Mas não é de túmulos que quero falar, é de cheiros, embora túmulos tenham um cheiro também, na minha memória. Cheiro de vela queimada, de mofo, de umidade. Pelo menos o túmulo da família, no cemitério da Lapa. Não gosto daquele cheiro, muito menos daquele túmulo e tampouco da morte, mas são todos inevitáveis, como minha rinite.

Existem certos lugares que conheço – apesar da rinite – pelo cheiro. Um é o Gato Negro, um misto de café, doceria e venda de condimentos que existe em Buenos Aires. Um cheiro delicioso de tudo isso junto, de condimentos raros, de coisa antiga, de ancestralidade, sei lá. O café não é nada especial, nem as tortas, mas vale a ida lá só pelo cheiro. Não fosse o garçom – argentino – estranhar meus modos, iria lá só pra cheirar. No sentido saudável da coisa.

Outro é o cheiro da Kopenhagen.  Esse sim, cheiro de bom expresso e de chocolate. Um cheiro quente. Não gosto de ir lá no verão. O cheiro do lugar esquenta.
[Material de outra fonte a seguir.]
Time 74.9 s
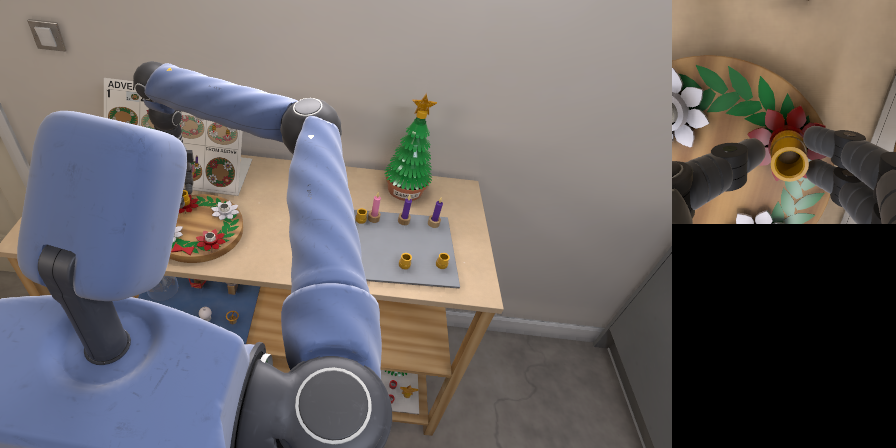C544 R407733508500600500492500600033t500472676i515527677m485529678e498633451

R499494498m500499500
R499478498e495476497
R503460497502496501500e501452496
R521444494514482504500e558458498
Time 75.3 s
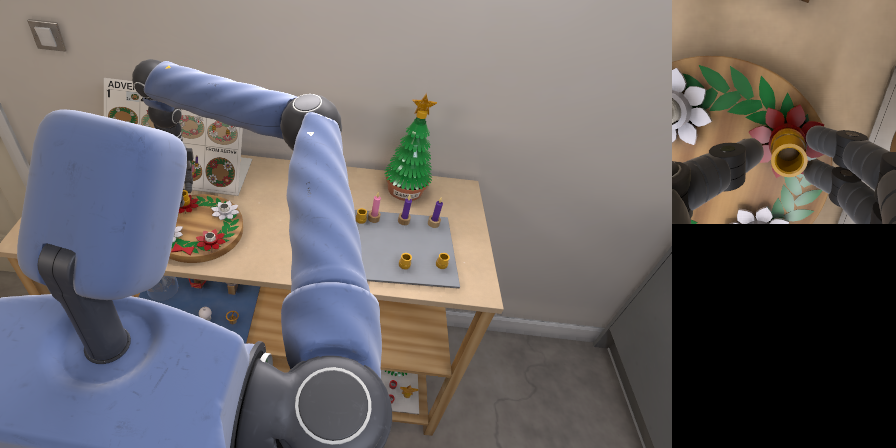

Há também o cheiro de domingo quando maridão resolve cozinhar. O domingo começa uns dias antes, na escolha dos pratos, na compra dos quesitos e no dia anterior, já nos molhos e vinhas onde as coisas vão marinar. A casa fica uma delícia. Deviam vender esse cheiro em spray, ao invés de venderem  sprays com cheiros de lavanda e pinho. O cheiro de boa comida é a coisa mais aconchegante que conheço. É também o cheiro da casa da minha mãe, nos natais. Boa comida feita em casa com esmero. Eita cheiro bom!

Agora tem o lado negro da força, se é que me entendem. Os cheiros ruins.
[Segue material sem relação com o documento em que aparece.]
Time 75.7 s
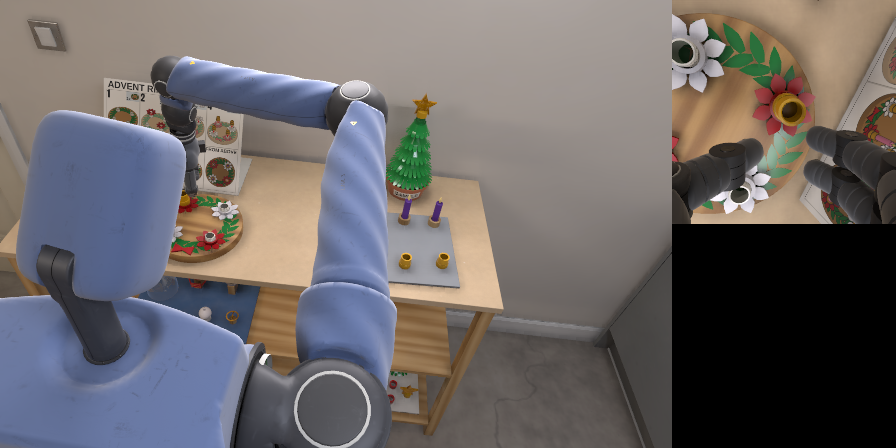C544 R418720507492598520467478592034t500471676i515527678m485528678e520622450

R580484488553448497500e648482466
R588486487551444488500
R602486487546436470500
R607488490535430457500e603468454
As escadarias da Av. Nove de julho, no centro. Só de nariz tampado.

Cheiro de cabeleireiro. Um cheiro de química, de formol, de perfumes e esmaltes. Cheiro nauseante.

O cheiro de açougue. Cheiro de sangue e ossos. De tripas e couros. Cheiro de morte.

Cheiro de banheiro químico de show, depois de uns 2 ou 3 usuários.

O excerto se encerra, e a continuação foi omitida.